The xQTL project is a collaborative effort across the FunGen-AD, the AMP-AD, the NIH CARD, and the ADSP. The goal of the xQTL project is to generate a reference map of AD-related QTLs to determine the effect of genetic variation on molecular traits. This project builds on existing datasets from multiple omics layers including bulk and single cell transcriptomics, epigenomics, proteomics, lipidomics, and metabolomics and from multiple tissues including brain, CSF, and plasma. The multi-omic approach will enable mapping the propagation of functional consequences of each variant, which will be instrumental to identifying the causal gene(s) in each locus as well as novel biomarkers and therapeutic targets for AD/ADRD. The xQTL reference map will be made available to the AD and the general scientific community.

Drs. Philip De Jager and Carlos Cruchaga are the leads for this project.

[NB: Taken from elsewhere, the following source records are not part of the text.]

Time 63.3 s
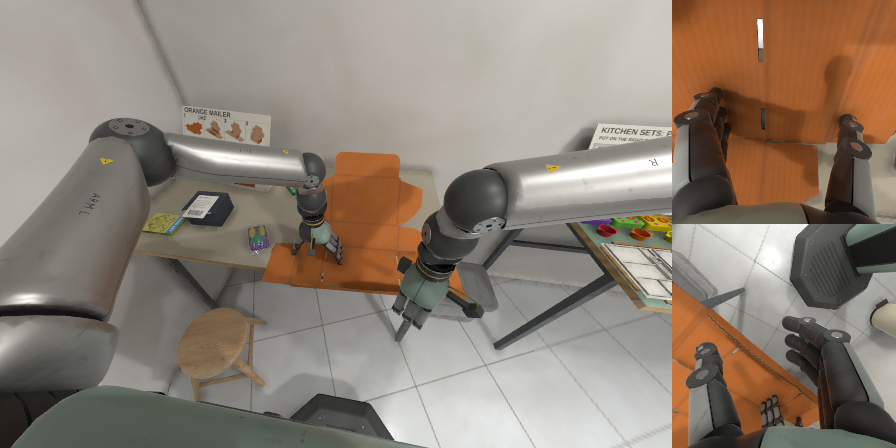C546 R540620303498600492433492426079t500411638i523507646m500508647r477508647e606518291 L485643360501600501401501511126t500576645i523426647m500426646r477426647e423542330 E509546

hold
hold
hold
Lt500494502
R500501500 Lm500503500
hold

Collaboration with other consortia

The FunGen-AD investigators closely work with the ADSP geneticists, the ADSP ML/AI consortium, and the National Institute on Aging Genetics of Alzheimer’s Disease Data Storage Site (NIAGADS) through working groups to coordinate efforts and create resources to support the mission of the ADSP. In addition, the FunGen-AD consortium engage and collaborate with the Accelerating Medicines Partnership® Alzheimer’s Disease (AMP® AD) and the NIH Center for Alzheimer’s and Related Dementias (CARD) through complementary approaches to accelerate translational research for AD/ADRD.

Working Groups

Functional Genomics Working Group

The Functional Genomics Working Group consists of ADSP investigators who are conducting or interested in projects that study functional impacts of AD genes or variants.

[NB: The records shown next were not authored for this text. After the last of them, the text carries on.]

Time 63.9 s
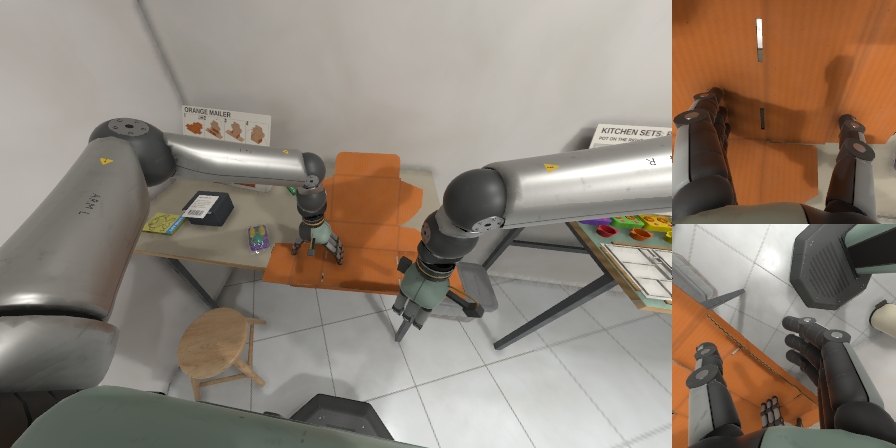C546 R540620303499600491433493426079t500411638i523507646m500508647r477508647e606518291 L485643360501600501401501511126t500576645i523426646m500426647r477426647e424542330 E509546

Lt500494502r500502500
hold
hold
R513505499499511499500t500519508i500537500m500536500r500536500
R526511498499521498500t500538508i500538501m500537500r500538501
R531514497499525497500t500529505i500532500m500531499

The group was formed in summer of 2020. Current activities include the following:

  • Serve as a venue to coordinate ongoing functional genomic efforts within the FunGen-AD and with other relevant consortia to facilitate synergy and collaboration.
  • Develop a consensus list of loci with prioritized variants and genes based on human genetic data and existing evidence to support functional annotation.
  • Identify current gaps in knowledge where additional resources may be most impactful.
  • Disseminate prioritized target genes and variants to facilitate the work of other AD investigators and the broader research community pursuing functional studies.
  • Communicate with other ADSP Working Groups to ensure timely information exchange and identify opportunities for collaboration.

xQTL Working Group

The xQTL Working Group is a group of investigators that carry out the activities defined in the xQTL project. The group was formed in spring of 2021. Current activities include the following:

  • Catalog and gather genetic, genomic, and multi-omic data that have been generated by its members and other relevant datasets that are publicly available.
  • Process and harmonize these data for integration and analysis.
  • Identify analytical methods for QTL mapping and integration across multi-omic data types.

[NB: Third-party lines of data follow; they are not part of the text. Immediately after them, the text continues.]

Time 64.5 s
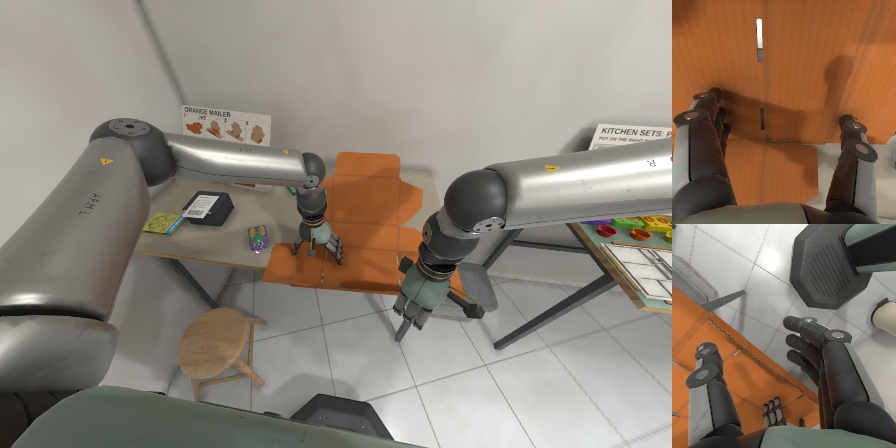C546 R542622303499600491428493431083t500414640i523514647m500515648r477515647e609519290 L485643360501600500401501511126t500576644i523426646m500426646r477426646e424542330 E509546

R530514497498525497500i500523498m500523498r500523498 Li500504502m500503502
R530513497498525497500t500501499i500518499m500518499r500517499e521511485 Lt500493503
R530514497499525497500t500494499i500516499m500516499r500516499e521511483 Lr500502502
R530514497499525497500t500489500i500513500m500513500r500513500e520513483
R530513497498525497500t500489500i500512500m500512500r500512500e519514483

Data Standardization Working Group

The Data Standardization Working Group is a group of investigators that develop data standards to facilitate data collection, integration, and sharing with the AD and the broader research community. The group was formed in summer of 2021. Current activities include the following:

  • Define data format and meta-data definitions.
  • Define SOP for receiving data, quality check and maintenance.